Most providers now offer their own versions of online doctor's office visits ranging from phone calls to video visits, and those services are being offered free or at reduced rates right now.

Kaiser Permanente announced that by Wednesday, all visits would be virtual first. Once calls are taken by a nursing team and/or doctor, some patients could still be told to come into a clinic for assistance, but most can be treated by phone and even have medications mailed to them, explained Dr. David Ward, acting medical director for Kaiser Permanente Spokane.


"By Wednesday, in two days, we will be all virtual first," Ward said at a Spokane Regional Health District press conference Monday morning. "All of our patients have the ability to call teams of nurses and doctors that are standing by 24/7 to take care of all of our patients' medical needs virtually first."

Kaiser's telemedicine services are free for those with Kaiser coverage, said Kelly Stanford, vice president for clinical operations.

That can look like a phone call, texting, or messaging through a patient's medical chart in their online account. For those who do need to come in for care, patients will be directed to the Kaiser Riverfront facility, Ward said.

MultiCare was similarly encouraging people to call first before making a visit to the doctor. The system is also stopping elective surgeries that can safely be delayed in order to conserve the masks, face shields and other "personal protective equipment" that are in short supply around the country, said Dr. David O'Brien, senior vice president and chief executive of the MultiCare Health System, Inland Northwest Region.


"There is a national shortage of this type of protection and we're making sure to conserve as much as we can as the number of coronavirus patients start to increase," O'Brien said at the conference.

CHAS is also limiting its dental appointments in order to conserve personal protective equipment, and the system has set up separate waiting areas for patients with respiratory issues, said Dr. Deborah Wiser, CHAS' chief clinical officer. Patients may be directed to those areas if they call ahead.

MultiCare and Providence are both limiting hospital visitors and screening those who are allowed in for fevers before letting them visit loved ones.

Peg Currie, a registered nurse and chief operating officer of Providence Health Care, said she understood that restricting hospital visits could be difficult for some people, but asked for understanding from the community.

"Visitor restrictions are going to be a little bit dicey for some individuals who think that they really need to come in and see their friend or their grandma," Currie said. "We'd like to ask for some calm regarding that, too. ... We all need to be cognizant that we're all in this together. Staying home is going to reduce the number of cross-contaminated patients in our community."


The overall message Monday morning was that Spokane's health care system is working together to ensure it's ready as more COVID-19 cases are confirmed in the county. As of Monday morning, there were three confirmed cases and one more under investigation, said regional health district officer Dr. Bob Lutz.
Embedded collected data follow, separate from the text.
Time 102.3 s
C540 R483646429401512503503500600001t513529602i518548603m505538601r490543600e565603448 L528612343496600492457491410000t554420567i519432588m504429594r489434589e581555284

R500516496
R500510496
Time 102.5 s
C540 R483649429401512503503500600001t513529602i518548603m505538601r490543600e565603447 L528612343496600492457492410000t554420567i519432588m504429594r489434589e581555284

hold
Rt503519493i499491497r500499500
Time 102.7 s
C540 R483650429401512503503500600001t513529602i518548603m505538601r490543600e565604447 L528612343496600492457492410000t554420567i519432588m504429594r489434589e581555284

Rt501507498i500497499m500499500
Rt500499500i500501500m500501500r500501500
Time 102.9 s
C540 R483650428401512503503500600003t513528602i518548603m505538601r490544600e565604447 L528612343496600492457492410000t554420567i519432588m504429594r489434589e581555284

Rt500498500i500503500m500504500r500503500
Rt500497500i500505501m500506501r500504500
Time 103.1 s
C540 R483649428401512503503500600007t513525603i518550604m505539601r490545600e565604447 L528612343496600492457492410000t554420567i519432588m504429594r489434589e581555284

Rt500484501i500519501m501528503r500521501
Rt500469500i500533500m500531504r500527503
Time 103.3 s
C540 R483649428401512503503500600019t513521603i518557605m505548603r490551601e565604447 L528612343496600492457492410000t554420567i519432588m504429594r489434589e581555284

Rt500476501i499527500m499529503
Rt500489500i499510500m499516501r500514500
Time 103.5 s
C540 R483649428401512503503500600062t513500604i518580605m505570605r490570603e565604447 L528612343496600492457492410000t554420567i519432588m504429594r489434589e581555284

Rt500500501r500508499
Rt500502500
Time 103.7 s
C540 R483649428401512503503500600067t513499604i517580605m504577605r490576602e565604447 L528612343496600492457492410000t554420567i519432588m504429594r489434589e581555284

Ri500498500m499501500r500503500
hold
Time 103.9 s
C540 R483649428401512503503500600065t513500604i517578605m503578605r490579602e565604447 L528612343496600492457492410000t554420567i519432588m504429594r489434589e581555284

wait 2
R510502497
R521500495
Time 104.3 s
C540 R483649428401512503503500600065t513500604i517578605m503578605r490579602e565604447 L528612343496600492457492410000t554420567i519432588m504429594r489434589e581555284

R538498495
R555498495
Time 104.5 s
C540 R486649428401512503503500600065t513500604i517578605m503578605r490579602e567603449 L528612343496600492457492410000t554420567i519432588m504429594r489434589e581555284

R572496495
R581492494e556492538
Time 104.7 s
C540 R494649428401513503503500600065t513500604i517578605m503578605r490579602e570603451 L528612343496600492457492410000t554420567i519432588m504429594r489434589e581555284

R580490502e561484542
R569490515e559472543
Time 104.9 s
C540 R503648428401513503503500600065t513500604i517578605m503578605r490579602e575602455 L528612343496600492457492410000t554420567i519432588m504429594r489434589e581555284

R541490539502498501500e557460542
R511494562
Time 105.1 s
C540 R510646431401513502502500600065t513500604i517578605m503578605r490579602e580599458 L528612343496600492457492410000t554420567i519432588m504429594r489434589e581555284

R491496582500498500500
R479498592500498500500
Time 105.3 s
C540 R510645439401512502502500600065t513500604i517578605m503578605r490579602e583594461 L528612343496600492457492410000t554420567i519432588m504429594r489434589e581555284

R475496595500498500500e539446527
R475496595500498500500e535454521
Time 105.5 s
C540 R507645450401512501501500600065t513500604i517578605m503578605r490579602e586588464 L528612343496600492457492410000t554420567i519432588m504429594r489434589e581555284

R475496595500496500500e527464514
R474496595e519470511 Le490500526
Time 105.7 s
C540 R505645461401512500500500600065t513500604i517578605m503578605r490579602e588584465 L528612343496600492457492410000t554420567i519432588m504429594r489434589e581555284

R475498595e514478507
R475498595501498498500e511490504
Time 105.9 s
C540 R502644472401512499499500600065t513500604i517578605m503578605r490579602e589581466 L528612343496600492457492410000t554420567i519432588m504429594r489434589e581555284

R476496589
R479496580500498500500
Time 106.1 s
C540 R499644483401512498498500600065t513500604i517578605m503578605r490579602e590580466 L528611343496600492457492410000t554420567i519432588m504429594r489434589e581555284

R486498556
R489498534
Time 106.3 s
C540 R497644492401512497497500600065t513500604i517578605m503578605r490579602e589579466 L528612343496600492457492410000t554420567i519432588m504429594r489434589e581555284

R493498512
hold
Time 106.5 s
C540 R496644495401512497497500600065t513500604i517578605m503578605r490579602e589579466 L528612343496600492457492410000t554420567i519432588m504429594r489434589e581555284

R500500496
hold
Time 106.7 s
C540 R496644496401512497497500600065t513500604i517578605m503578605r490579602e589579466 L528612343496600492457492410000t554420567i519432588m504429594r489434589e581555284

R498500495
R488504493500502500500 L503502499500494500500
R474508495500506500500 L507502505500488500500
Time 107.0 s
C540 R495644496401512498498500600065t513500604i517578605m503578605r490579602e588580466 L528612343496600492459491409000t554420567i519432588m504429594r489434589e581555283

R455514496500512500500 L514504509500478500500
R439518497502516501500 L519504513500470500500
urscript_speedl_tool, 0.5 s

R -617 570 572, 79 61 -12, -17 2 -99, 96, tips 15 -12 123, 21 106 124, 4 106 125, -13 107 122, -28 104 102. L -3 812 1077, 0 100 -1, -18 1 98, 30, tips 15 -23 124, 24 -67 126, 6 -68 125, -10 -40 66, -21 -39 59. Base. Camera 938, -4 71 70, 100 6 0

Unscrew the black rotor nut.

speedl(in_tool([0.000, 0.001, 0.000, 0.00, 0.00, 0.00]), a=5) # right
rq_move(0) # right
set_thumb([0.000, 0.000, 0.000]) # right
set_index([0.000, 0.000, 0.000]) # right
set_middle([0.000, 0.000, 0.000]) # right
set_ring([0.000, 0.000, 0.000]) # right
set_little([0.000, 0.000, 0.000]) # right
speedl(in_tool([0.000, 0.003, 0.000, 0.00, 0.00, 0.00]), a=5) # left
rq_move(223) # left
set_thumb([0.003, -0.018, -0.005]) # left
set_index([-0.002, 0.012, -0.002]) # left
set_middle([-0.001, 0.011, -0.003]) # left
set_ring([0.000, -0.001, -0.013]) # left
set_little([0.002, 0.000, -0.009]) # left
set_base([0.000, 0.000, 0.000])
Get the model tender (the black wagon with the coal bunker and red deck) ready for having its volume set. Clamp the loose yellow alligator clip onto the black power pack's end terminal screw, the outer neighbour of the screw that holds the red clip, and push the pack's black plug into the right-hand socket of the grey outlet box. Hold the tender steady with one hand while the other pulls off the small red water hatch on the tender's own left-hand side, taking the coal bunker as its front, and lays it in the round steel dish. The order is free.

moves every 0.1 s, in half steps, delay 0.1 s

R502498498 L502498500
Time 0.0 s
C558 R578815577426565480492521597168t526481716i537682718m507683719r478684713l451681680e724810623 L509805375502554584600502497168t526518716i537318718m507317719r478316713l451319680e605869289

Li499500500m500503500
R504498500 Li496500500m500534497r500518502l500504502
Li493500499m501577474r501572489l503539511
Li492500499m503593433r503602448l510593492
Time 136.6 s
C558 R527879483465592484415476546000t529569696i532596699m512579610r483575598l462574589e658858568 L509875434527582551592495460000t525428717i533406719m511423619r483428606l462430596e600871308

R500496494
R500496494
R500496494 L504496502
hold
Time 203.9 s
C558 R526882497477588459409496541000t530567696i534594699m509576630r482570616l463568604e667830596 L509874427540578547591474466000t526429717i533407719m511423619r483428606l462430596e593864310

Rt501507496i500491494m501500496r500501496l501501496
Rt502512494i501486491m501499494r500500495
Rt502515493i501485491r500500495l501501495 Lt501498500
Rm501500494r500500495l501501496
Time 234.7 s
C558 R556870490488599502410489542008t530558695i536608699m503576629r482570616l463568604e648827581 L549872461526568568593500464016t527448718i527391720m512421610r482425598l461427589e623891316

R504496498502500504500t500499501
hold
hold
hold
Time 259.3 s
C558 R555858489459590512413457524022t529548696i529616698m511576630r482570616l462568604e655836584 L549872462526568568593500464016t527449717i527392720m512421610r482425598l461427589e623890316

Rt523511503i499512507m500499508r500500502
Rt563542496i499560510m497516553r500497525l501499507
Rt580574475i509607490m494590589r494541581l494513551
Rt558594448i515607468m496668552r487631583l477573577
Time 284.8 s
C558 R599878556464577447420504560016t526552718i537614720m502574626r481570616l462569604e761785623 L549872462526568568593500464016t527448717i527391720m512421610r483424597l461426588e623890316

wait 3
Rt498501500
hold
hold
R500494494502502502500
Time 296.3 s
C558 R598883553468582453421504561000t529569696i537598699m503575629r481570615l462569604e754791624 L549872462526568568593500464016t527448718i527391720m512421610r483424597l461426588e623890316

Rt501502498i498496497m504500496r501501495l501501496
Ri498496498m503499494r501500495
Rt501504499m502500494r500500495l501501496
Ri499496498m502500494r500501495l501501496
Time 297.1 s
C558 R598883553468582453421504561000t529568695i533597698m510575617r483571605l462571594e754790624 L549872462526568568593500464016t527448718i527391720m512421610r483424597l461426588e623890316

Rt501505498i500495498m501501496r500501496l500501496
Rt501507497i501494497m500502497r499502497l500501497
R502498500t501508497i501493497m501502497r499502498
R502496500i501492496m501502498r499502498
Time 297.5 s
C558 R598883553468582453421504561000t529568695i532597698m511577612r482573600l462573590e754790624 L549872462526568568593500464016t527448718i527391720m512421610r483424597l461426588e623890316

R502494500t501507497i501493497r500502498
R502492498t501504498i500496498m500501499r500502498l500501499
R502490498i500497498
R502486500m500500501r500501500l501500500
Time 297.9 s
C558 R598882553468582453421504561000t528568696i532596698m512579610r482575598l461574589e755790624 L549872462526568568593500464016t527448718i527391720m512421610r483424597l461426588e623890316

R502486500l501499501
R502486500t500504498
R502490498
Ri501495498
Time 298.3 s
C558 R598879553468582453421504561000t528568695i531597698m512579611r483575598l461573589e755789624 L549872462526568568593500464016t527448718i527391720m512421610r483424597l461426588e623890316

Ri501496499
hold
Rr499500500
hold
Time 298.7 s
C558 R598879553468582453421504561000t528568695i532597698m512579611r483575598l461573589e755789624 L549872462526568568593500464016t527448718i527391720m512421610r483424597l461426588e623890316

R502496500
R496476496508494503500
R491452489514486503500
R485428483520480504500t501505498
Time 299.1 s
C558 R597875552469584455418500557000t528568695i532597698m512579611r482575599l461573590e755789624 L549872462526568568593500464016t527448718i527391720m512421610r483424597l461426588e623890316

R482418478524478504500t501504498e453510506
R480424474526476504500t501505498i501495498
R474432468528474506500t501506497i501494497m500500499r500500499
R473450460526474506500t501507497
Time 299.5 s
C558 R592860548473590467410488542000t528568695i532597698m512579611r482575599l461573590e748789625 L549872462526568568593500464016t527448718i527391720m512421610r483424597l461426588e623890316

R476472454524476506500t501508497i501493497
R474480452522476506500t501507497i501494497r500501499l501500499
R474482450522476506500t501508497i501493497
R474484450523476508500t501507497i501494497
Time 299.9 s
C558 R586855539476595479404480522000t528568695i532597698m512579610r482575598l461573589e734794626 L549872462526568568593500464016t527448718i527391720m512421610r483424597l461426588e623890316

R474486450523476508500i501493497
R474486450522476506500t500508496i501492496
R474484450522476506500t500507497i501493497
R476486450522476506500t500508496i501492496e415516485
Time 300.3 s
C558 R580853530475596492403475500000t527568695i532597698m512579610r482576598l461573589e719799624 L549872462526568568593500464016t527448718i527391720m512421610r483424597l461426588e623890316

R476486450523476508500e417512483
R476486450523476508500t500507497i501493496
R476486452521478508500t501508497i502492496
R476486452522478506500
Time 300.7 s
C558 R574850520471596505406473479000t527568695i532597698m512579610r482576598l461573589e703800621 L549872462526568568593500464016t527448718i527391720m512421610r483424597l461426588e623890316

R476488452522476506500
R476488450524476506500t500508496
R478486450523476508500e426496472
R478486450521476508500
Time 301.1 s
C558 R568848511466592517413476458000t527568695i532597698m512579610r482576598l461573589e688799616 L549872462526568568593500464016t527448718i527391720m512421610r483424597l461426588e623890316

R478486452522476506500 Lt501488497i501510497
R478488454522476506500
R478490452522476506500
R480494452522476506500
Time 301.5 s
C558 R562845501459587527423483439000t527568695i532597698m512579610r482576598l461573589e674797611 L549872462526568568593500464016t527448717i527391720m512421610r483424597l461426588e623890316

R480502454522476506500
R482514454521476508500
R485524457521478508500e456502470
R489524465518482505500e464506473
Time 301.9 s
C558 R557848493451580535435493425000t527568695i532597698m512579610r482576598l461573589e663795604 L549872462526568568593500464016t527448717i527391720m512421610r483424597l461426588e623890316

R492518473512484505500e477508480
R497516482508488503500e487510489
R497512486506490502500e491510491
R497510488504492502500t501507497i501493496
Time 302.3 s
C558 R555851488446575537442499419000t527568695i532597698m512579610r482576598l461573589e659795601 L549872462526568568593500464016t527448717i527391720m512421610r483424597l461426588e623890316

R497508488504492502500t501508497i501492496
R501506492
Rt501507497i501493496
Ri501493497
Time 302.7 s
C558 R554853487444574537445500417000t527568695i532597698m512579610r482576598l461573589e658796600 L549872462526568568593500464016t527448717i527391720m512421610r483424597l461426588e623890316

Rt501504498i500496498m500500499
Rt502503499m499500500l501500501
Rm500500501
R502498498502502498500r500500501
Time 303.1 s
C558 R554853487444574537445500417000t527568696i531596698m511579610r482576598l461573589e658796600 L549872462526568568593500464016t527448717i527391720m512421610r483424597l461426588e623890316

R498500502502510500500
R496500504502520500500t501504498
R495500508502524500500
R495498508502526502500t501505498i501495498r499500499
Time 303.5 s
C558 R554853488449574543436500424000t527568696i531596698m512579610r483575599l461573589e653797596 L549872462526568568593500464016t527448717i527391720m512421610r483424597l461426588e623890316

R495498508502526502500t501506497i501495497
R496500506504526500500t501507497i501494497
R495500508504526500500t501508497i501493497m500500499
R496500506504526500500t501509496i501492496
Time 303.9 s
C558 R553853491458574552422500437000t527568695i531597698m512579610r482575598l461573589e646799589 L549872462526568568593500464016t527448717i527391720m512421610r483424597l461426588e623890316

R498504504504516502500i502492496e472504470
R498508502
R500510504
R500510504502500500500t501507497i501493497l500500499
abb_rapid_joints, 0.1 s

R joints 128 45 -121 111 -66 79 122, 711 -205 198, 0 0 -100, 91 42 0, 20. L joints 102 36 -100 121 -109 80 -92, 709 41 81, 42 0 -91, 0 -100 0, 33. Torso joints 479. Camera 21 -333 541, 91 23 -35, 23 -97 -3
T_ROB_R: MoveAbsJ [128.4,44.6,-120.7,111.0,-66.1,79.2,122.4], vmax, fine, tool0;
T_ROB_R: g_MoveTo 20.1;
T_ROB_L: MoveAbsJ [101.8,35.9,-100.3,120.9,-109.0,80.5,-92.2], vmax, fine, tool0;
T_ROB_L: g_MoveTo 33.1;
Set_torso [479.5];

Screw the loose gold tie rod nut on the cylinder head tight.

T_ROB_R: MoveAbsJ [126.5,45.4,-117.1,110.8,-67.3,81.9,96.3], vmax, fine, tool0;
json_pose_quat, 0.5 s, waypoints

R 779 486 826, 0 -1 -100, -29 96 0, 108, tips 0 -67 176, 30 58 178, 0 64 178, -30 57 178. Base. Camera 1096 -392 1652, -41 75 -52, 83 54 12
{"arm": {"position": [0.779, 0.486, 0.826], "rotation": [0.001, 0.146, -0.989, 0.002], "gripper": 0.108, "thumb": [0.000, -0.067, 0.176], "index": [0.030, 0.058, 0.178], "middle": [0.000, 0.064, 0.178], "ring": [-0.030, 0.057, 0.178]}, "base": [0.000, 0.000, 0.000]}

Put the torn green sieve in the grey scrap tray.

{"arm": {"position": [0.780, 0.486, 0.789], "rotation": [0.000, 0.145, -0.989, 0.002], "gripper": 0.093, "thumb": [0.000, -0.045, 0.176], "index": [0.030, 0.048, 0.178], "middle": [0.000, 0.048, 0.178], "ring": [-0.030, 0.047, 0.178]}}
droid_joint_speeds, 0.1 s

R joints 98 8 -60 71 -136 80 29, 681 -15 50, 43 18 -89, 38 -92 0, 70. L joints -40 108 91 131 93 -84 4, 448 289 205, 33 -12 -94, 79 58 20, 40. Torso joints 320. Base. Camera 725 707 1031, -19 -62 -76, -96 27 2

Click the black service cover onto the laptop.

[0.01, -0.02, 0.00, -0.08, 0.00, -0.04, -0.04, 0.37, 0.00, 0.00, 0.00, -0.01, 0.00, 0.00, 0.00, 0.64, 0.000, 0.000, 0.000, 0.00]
Lutz called for increased testing to better understand the scope of the virus' spread in the community, but the other health officials in the room noted that as of today, the number of swabs to take samples is limited in Spokane. They're working to get more this week.

As of Sunday afternoon's report from the state Department of Health, there were 769 confirmed cases statewide, with 42 deaths. Another 9,451 tests had come back negative.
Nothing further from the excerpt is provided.